Stuckey did not make this claim in his petition to appeal to the Supreme Court of
Illinois on collateral review, and thus it may be procedurally defaulted. Because we
can readily reject the claim on the merits, we need not address the question of
procedural default here. See Todd v. Schomig, 
283 F.3d 842
, 849 (7th Cir. 2002)
(citing 28 U.S.C. § 2254(b)(2)). Stuckey cannot show prejudice because there is no
reason to believe that had his counsel made a motion to suppress, the trial court
would have granted it. Thompson v.

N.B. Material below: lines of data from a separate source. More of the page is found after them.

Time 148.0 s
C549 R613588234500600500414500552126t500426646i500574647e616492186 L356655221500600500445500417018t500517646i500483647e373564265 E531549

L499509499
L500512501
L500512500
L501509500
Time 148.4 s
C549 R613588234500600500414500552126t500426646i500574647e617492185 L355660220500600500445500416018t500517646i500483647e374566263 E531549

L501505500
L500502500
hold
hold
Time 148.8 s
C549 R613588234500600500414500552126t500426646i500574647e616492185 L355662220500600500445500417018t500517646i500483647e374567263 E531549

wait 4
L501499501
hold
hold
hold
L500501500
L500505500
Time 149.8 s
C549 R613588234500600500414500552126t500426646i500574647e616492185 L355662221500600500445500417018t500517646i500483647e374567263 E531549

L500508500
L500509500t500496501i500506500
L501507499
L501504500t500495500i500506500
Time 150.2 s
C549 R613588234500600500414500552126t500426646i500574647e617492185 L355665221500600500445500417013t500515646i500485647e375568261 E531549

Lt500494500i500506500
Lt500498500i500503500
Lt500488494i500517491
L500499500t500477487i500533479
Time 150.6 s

Battaglia, 
458 F.3d 614
, 620 (7th Cir. 2006).
Under both federal and Illinois law, Stuckey must demonstrate that the
identification was the result of improper suggestiveness. United States v. Hawkins,
499 F.3d 703
, 707 (7th Cir. 2007). People v. Brooks, 
187 Ill. 2d
. 91, 126 (Ill. 1999).
Stuckey does not point to anything in the record indicating that the photo array was
unduly suggestive. Moreover, as the appellate court reasonably observed, there is
no basis for believing that “even if motion to suppress the photo array had been
filed and granted . . . the outcome of the trial would have been different.” The
victim knew Stuckey and had spent significant time with him on the day before and
the afternoon before the attack. This permitted an independently reliable in-court
identification and undermines any claim of prejudice. United States v. Woods, 
233 F.3d 482
, 486 (7th Cir. 2000) (holding that failure to suppress the testimony of two
witnesses did not prejudice defendant when there was other evidence supporting
guilt).

                                                                        AFFIRMED.